By: Summer Beasley-Hoffman, WBRC Mobility Instructor
A stream of over 70 people wearing white and red shirts flowed through the streets of downtown Palo Alto, CA the morning of October 15th, 2010. They walked using long white or yellow canes, guide dogs, wheelchairs, human guides, and GPS devices. The group of marchers organized by the Western Blind Rehabilitation Center consisted of WBRC veterans and staff as well as representatives from organizations such as the Palo Alto Host Lions Club, Bookshare, and the Sendero Group.
The Grand Marshall was Mr. Walter Sullens, WBRC Alum and organizer of the Tustin White Cane Society. Mr. Sullens lead the group, chanting marching cadences into a megaphone, and keeping the group in time. Heads of bystanders on the street, in restaurants and stores turned to watch. Traffic stopped as the walkers marched in force across the intersections. Pamphlets outlining the law were presented to pedestrians and stopped drivers as the group marched by. The message was clear; ‘stop for long canes and guide dogs, it’s the law’.
On October 6, 1964, a joint resolution of the Congress was signed into law authorizing the President of the United States to proclaim October 15 of each year as "White Cane Safety Day". Within hours of the passage, then-President Lyndon B. Johnson publicly recognized the importance of the white cane as a symbol of independence for individuals who are blind. Today there is a variant of the White Cane Law on the statute books of every state in the nation and White Cane Safety Day is nationally recognized with marches and celebrations.

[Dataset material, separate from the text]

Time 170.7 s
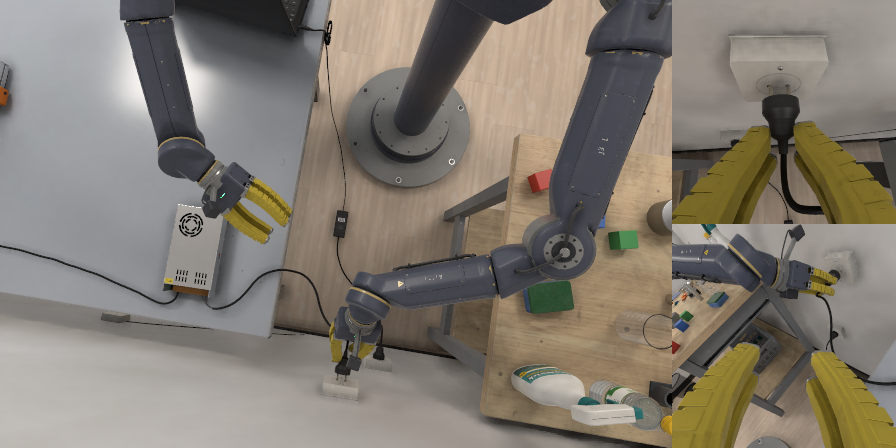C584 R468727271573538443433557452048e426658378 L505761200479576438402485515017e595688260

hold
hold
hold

Once the walk concluded, marchers assembled in front of Palo Altos’ City Hall. The Grand Marshal, Walter Sullens, spoke to the group and encouraged independence, empowerment, and pride. Sid Espinosa, the Vice Mayor of Palo Alto, spoke to the group and expressed support for the cause, accessibility, and community awareness. Smiles abounded and canes were displayed as a group photograph was taken to document the event. The group disbanded, hopeful that the message was received and the community was more aware.